First, we are indeed at a historic turning point. Sequoia's declaration, "This is AGI," is not hype, but a pragmatic judgment based on actual capabilities. From a business perspective, it's enough when agents can recover from failures and persevere to complete tasks. We don't need to wait for superintelligence like in science fiction movies; we already possess game-changing tools.
Second, speed is the most striking feature of this revolution. It's not an exaggeration to say that 100 years of work can be completed in 100 days. I see more and more examples around me of people using AI to accomplish tasks that previously required a team of months. This time compression will have a compounding effect, leading to an exponential increase in the speed of innovation. This means we must act quickly because the window of opportunity is extremely short.

Third, customer-centricity is more important than ever. In an era of rapid technological change, the only anchor is customer needs. Technological capabilities change daily, but the problems customers want to solve remain relatively constant. Companies that can deeply understand their customers and build solutions around them will create a true moat.
Fourth, we need to prepare for a world where agents are ubiquitous. This isn't science fiction; it's an impending reality. As the number of agents grows exponentially, society, the economy, and the law will all need to adapt. We need to establish new frameworks to manage interactions between agents and ensure their behavior aligns with human values.
Fifth, and most importantly, human connection remains central to all technological changes. AI can make us more efficient, but it cannot replace relationships and emotional connections between people. In a world where machines take over cognitive work, what will truly be valuable are those unique human qualities: creativity, empathy, curiosity, and adaptability.
I believe we are witnessing history. The cognitive revolution will profoundly change the world like the Industrial Revolution, only on a larger scale and at a faster pace. This is both exciting and awe-inspiring. We have a responsibility to ensure that this revolution benefits all of humanity, not just a select few. This requires the collective effort of all of us, the participation of technology experts, policymakers, entrepreneurs, and ordinary citizens.

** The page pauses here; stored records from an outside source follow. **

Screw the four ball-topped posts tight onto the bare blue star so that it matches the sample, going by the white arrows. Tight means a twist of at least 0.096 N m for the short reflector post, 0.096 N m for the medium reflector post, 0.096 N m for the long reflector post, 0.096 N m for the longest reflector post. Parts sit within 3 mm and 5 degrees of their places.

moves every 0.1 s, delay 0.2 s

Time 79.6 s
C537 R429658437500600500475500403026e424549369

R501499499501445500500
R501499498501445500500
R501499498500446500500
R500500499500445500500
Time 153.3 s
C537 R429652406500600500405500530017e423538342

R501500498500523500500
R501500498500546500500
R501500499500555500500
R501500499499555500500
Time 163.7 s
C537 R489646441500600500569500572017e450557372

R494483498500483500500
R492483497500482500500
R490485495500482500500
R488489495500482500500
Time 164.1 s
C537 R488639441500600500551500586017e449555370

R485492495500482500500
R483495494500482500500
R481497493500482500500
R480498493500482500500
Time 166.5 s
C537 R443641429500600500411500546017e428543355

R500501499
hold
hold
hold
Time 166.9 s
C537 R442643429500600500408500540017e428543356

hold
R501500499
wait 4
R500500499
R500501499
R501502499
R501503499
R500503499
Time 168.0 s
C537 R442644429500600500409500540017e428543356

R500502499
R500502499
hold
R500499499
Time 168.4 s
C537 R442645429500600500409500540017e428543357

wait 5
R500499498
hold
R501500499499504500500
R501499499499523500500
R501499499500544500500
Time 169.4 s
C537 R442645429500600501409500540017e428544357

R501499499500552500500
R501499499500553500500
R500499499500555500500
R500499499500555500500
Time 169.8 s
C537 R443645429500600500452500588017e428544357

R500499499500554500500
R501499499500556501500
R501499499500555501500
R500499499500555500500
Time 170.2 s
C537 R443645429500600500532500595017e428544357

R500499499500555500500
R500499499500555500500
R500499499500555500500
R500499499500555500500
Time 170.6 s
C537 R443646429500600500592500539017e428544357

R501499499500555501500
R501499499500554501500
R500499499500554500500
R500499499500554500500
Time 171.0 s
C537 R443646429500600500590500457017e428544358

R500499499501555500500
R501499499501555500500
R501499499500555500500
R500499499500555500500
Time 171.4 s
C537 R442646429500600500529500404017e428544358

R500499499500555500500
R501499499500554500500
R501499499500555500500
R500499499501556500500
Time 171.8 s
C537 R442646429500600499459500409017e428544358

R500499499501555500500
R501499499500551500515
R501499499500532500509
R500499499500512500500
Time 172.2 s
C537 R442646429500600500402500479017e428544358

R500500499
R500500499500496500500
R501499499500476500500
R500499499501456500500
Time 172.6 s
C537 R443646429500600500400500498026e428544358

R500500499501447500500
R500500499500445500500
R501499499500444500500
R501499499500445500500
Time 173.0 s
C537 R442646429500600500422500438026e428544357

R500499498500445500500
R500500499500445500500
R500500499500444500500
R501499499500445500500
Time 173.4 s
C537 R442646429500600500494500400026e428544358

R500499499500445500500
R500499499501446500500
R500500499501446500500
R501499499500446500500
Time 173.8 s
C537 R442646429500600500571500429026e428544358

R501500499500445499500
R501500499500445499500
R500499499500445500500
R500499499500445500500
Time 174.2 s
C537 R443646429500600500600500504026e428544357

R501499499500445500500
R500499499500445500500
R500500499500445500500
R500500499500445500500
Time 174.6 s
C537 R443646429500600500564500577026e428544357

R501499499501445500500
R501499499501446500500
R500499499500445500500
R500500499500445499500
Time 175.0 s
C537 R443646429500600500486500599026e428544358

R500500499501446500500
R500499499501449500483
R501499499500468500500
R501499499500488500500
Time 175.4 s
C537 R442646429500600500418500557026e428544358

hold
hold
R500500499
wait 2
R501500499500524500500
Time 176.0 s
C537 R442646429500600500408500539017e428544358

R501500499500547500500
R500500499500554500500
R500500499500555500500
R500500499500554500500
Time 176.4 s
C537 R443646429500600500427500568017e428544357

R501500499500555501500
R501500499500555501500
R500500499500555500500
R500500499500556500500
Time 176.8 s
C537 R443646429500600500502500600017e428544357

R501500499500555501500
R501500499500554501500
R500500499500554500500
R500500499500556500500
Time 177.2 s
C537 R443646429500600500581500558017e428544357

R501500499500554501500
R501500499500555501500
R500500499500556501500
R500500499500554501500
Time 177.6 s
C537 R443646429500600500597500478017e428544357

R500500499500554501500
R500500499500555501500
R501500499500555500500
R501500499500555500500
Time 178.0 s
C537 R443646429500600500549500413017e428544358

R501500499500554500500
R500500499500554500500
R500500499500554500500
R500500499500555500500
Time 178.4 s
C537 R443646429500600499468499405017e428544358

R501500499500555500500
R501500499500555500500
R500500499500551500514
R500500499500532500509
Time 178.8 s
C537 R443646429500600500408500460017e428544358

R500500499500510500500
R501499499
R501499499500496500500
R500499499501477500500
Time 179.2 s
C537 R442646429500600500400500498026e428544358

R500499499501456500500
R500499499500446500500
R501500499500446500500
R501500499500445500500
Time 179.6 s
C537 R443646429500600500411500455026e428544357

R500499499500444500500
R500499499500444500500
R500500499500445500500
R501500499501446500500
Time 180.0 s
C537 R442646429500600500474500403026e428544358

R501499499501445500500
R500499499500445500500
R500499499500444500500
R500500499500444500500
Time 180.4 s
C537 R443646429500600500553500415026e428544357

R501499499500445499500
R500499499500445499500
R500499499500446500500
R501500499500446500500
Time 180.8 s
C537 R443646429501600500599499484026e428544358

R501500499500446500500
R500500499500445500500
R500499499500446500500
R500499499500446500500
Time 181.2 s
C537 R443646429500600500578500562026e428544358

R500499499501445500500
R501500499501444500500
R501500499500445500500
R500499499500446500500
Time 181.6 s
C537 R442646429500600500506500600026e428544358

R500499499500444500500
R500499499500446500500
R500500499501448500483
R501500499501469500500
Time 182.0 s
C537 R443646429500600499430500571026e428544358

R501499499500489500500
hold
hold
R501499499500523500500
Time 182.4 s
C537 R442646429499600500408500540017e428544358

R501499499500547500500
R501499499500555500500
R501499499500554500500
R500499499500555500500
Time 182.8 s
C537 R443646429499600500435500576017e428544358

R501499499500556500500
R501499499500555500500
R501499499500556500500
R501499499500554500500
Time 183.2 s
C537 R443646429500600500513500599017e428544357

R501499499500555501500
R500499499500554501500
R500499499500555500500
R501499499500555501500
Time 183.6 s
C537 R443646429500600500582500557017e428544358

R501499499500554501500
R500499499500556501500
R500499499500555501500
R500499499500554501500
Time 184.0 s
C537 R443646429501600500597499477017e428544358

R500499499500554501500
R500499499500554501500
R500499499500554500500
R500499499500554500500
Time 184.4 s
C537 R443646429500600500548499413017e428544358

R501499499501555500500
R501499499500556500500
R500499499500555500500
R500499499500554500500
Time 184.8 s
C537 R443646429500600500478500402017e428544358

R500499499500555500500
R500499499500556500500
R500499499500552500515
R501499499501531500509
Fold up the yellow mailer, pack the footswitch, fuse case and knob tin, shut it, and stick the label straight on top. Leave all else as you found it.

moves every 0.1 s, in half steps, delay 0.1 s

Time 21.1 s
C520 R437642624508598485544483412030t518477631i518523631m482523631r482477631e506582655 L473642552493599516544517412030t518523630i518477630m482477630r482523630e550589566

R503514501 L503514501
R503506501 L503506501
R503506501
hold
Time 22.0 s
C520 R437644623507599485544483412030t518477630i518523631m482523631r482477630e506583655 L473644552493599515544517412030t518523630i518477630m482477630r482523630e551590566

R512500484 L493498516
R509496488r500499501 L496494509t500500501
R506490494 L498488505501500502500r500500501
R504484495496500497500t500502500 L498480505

Sequoia's speech was very inspiring, but it also raised many questions. Are we ready for this future? Can our education system, legal framework, and social structure keep up with the pace of change? How can we ensure that we don't lose our humanity while pursuing efficiency? These are all questions we need to seriously consider and discuss.
Whatever the answer, one thing is clear: the car has arrived, but it's not a faster horse. We need to learn how to drive this car, how to build a better car, and most importantly, how to ensure this car leads us to a better future.